27 Jul 2012

Penembak Malaysia Mendapat Emas Olimpiade

Ini adalah salah satu peristiwa pertama Olimpiade London pada hari Sabtu pagi, tapi senapan angin 10 meter putri juga bisa menjadi di antara yang paling sensasional. Nur Suryani Mohamed Taibi, penembak dari Malaysia, akan bersaing di Barak Royal artileri sementara hamil delapan bulan. Setidaknya tiga ibu hamil telah berkompetisi di Olimpiade sebelumnya, tetapi Suryani, saat ia suka untuk dikenal, dengan mudah akan menjadi atlet yang paling banyak hamil telah mengambil bagian.

"Sejak saya mulai syuting pada tahun 1997, saya telah memimpikan untuk pergi ke Olimpiade," katanya, setelah pelatihan pagi di Rentang Menembak Nasional Malaysia di pinggiran Kuala Lumpur. Jadi, ketika pada Januari Suryani menemukan bahwa dia hamil, pikiran pertamanya adalah bahwa dia London ambisi sudah berakhir. Tapi setelah berbicara dengan suaminya dan berdoa, dia berubah pikiran. Jika "segala sesuatu adalah dalam rangka", ia masih akan mencoba, dia mengatakan kepada saya.

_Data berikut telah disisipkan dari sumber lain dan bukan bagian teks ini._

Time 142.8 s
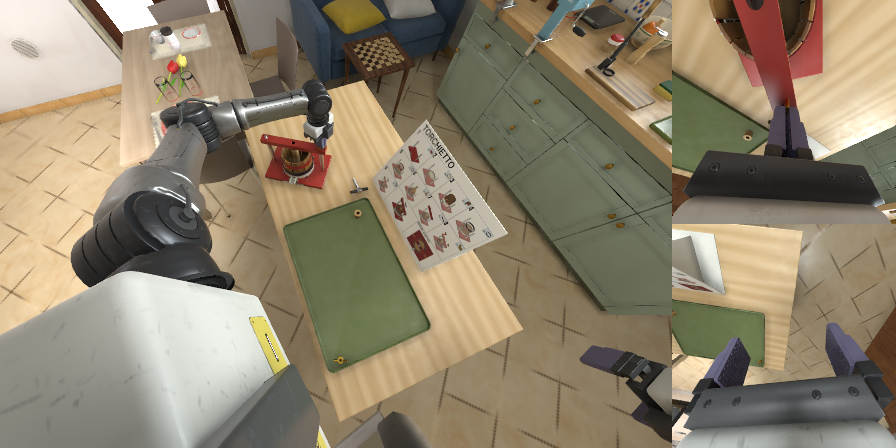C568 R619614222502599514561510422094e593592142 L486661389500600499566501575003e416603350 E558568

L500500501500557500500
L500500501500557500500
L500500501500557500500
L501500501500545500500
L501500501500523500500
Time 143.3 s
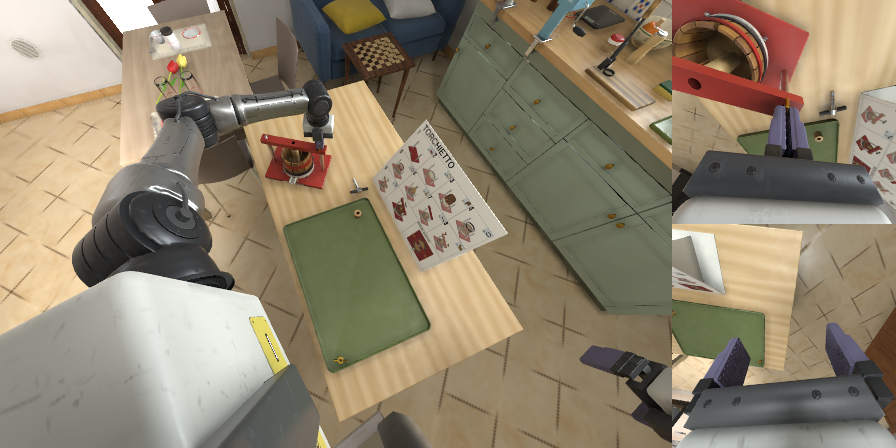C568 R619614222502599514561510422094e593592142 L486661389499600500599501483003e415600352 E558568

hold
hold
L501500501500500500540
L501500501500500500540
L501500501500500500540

Dua hari kemudian, ia memenuhi syarat untuk Olimpiade di senapan angin 10 meter, dan tidak melihat kembali. periode awal dari morning sickness, yang Suryani sekarang berpikir bahwa kehamilan bahkan mungkin memberinya keuntungan kecil. "Sekarang saya memiliki keseimbangan di depan dan belakang," katanya, sambil tersenyum. "Jadi stabilitas itu ada."

Dengan perutnya menggelembung, hanya masuk dan keluar dari jenis yang tebal ia gunakan untuk pemotretan adalah sesuatu siksaan. Hal ini dengan lega bahwa dia unbuckles ikat pinggangnya untuk memungkinkan dirinya untuk duduk dan bicara padaku. Tidak semua orang di Malaysia mendukung keputusannya untuk ambil bagian, tetapi di bawah tersenyum, jelas bahwa ada tekad baja untuk petugas 30 tahun angkatan laut.

"Beberapa orang mengatakan bahwa saya gila Beberapa orang mengatakan aku terlalu egois.. Tapi saya hanya mengabaikan apa yang orang lain katakan. Saya hanya berkonsentrasi pada apa yang ingin saya lakukan dan apa yang saya impikan." Dan mimpi itu saat ini melibatkan mengambil pertama kalinya medali emas Malaysia saat makan siang pada hari Sabtu.
'Tidak menendang' Saat ini peringkat ke-47 di dunia, itu akan menjadi marah besar jika Suryani melakukan membuatnya ke podium. Tetapi untuk kredit, dia sudah memiliki catatan turnamen solid, dengan emas di Commonwealth Games tahun 2010, dan perunggu di Asian Games.

Jika dia adalah untuk keluar di atas, ia harus anak yang belum lahir untuk memainkan perannya dan bukan tendangan pada saat yang genting. "Pada pagi hari kompetisi, biasanya, saya akan katakan kepada bayi saya, 'Mummy yang akan bersaing hari ini jadi saya membutuhkan Anda untuk tenang, dan kemudian setelah itu jika Anda ingin menjadi aktif dan Anda ingin menendang bola atau sesuatu yang OK! '"

Di luar lapangan tembak indoor, JJ Raj, sekretaris jenderal Asosiasi Menembak Nasional Malaysia, dan Muzli Mustakim, manajer Suryani itu, bergabung dengan kami. Saat mereka berbagi minuman perpisahan dengan kolam renang, JJ Raj mengatakan dia tahu bahwa perdana menteri Malaysia akan mengambil minat khusus dalam acara itu.